Abstract

Pollution of groundwater often occurs because of unknown disposal of toxic wastes, especially from industrial sites, or due to undetected leakage from pipes, waste storage containers, or underground tanks. The determination of pollution sources by using only concentration measurement data in the aquifer is analogous to reconstructing the history of events that has occurred in the aquifer over a time horizon. Identification of unknown groundwater pollution sources becomes more difficult when the hydrogeologic flow and transport parameters are also unknown.
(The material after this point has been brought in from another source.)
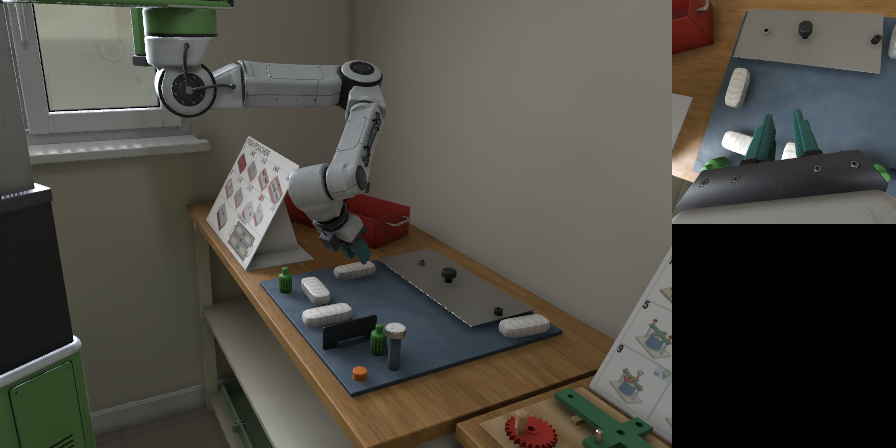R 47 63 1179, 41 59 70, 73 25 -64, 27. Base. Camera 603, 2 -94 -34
A trained artificial neural network (ANN) can be utilized to simultaneously solve the problems of estimating unknown groundwater pollution sources and estimating unknown hydrogeologic parameters (hydraulic conductivity, porosity, and dispersivities). In this article, the universal function approximation property of a multilayer, feed-forward ANN was utilized to estimate temporally and spatially varying unknown pollution sources, as well as to provide a reliable estimation of unknown flow and transport parameters. ANN was trained on patterns of simulated data using a back-propagation algorithm. A set of source fluxes and temporally varying simulated concentration measurements constituted the pattern for training. This article also describes a potential applicability of this methodology by using an illustrative example. Additionally, the methodology performance is evaluated under varying concentration measurement errors. The limited performance evaluations show that the proposed methodology performs reasonably well even with large measurement errors.